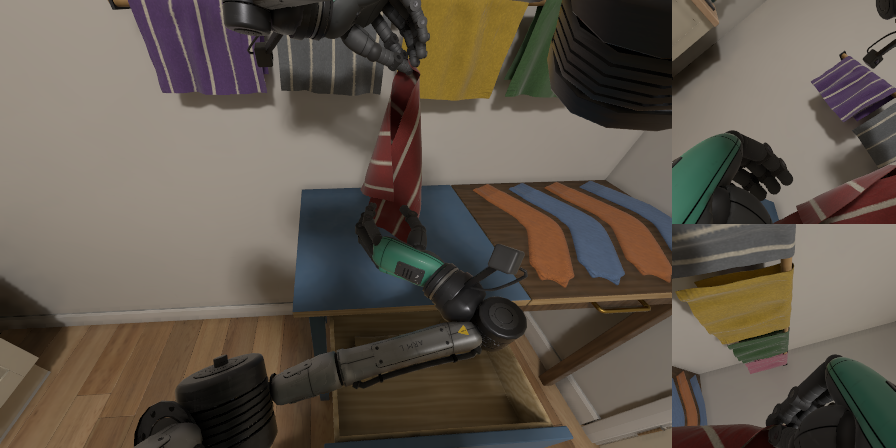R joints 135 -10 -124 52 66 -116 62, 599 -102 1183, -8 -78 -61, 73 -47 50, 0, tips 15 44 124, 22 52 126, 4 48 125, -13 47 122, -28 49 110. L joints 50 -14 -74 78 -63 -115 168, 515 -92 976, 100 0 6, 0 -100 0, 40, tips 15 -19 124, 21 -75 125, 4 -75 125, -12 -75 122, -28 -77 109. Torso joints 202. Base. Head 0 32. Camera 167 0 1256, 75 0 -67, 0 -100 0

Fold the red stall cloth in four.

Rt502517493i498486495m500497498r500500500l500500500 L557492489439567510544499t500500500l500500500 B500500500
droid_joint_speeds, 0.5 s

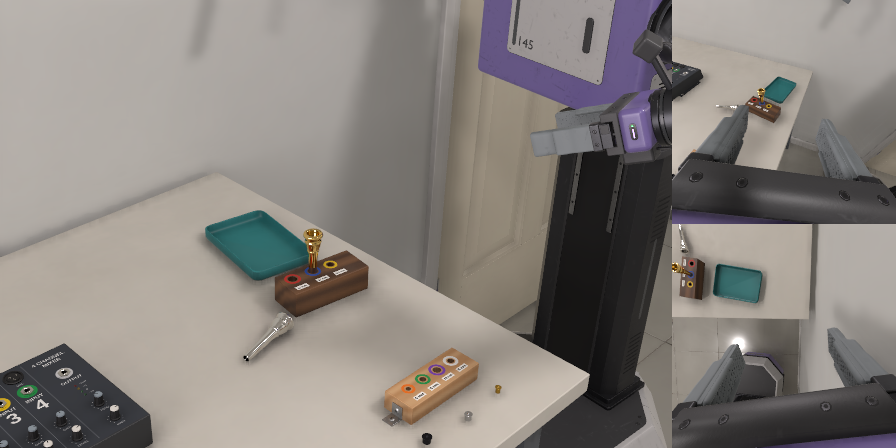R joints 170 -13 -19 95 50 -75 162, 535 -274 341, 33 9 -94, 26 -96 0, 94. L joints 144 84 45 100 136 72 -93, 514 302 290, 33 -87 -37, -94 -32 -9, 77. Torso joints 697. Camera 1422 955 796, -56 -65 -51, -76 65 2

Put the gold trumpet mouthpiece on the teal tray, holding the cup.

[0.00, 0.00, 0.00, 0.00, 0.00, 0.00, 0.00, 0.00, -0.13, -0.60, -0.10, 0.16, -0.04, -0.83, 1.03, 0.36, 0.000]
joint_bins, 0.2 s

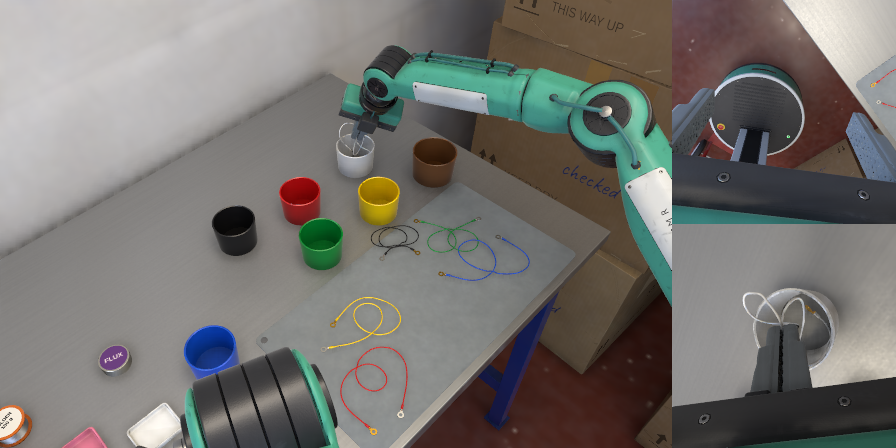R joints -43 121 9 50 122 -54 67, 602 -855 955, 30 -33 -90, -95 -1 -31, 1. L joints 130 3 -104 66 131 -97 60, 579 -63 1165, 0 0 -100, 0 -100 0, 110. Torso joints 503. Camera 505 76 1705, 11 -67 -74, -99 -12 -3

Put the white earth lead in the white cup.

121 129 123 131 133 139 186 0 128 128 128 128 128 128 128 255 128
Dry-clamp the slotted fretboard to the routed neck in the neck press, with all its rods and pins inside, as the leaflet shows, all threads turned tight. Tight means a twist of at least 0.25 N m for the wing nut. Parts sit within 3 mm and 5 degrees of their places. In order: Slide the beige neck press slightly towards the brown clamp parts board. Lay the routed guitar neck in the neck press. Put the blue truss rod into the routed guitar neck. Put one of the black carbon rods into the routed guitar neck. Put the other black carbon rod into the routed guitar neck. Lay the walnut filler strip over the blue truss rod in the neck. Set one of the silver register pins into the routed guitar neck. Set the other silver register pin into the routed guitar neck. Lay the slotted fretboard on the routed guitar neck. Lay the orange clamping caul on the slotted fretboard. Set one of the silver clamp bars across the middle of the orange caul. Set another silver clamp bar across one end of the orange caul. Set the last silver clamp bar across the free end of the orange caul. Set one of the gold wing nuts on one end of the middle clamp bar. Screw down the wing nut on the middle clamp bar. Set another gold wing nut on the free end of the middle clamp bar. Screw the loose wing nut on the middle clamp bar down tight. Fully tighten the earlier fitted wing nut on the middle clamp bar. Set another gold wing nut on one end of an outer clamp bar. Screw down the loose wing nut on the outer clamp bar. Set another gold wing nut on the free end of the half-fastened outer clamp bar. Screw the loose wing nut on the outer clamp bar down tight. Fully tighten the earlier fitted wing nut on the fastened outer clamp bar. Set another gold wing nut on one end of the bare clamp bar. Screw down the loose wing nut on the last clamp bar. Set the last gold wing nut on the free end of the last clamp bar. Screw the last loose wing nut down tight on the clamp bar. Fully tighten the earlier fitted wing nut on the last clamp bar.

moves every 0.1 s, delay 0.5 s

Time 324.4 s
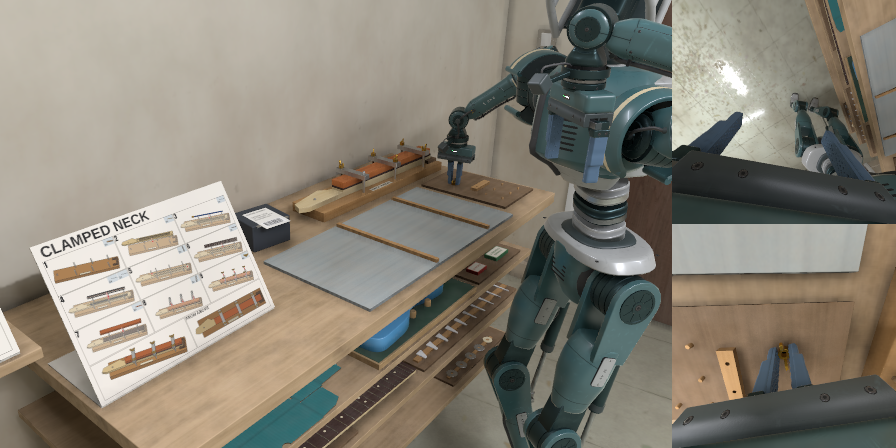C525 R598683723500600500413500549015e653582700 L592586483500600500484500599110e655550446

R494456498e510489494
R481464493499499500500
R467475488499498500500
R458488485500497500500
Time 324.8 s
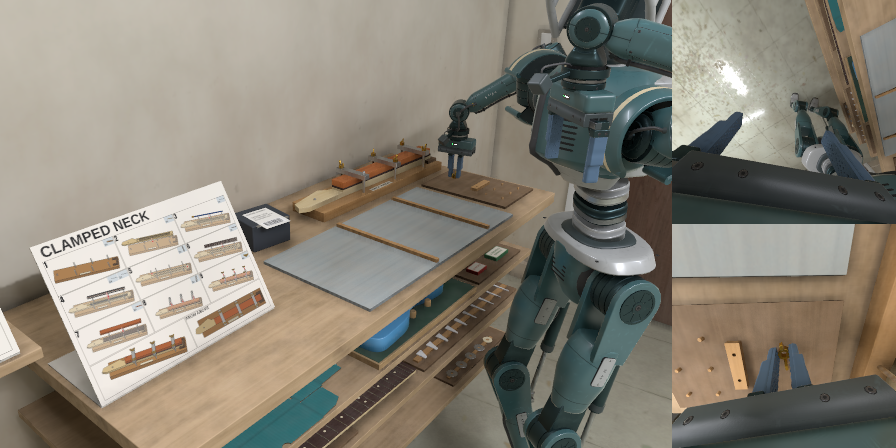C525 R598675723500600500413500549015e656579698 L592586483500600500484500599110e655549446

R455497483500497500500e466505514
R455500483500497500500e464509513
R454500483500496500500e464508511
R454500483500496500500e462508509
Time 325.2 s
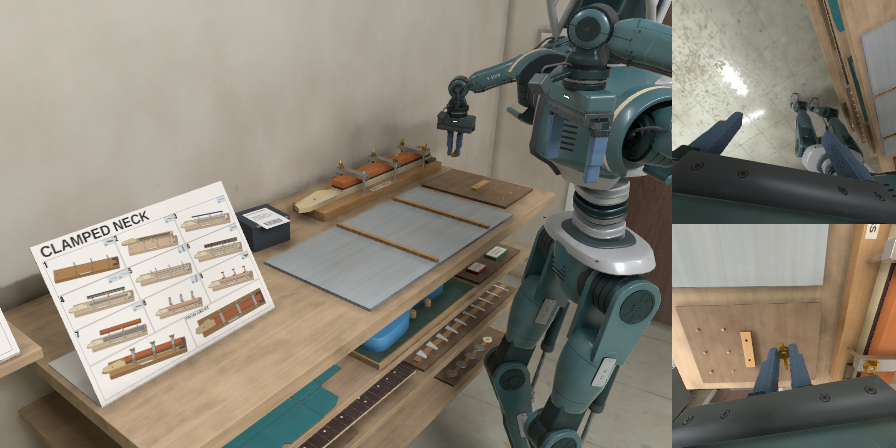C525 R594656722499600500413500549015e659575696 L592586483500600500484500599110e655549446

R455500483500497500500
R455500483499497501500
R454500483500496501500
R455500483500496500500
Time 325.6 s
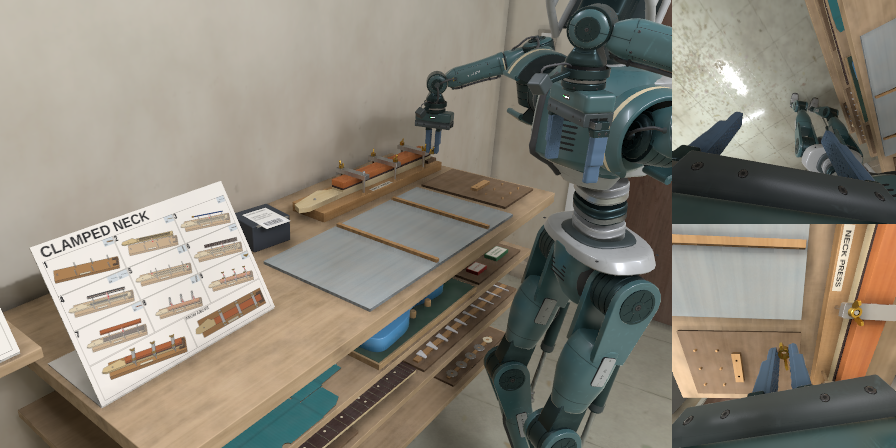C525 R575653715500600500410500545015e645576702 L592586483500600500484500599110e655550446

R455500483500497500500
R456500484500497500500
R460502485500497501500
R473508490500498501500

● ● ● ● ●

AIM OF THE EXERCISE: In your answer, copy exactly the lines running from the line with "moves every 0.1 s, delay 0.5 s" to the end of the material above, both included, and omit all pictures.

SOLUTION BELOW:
moves every 0.1 s, delay 0.5 s

Time 324.4 s
C525 R598683723500600500413500549015e653582700 L592586483500600500484500599110e655550446

R494456498e510489494
R481464493499499500500
R467475488499498500500
R458488485500497500500
Time 324.8 s
C525 R598675723500600500413500549015e656579698 L592586483500600500484500599110e655549446

R455497483500497500500e466505514
R455500483500497500500e464509513
R454500483500496500500e464508511
R454500483500496500500e462508509
Time 325.2 s
C525 R594656722499600500413500549015e659575696 L592586483500600500484500599110e655549446

R455500483500497500500
R455500483499497501500
R454500483500496501500
R455500483500496500500
Time 325.6 s
C525 R575653715500600500410500545015e645576702 L592586483500600500484500599110e655550446

R455500483500497500500
R456500484500497500500
R460502485500497501500
R473508490500498501500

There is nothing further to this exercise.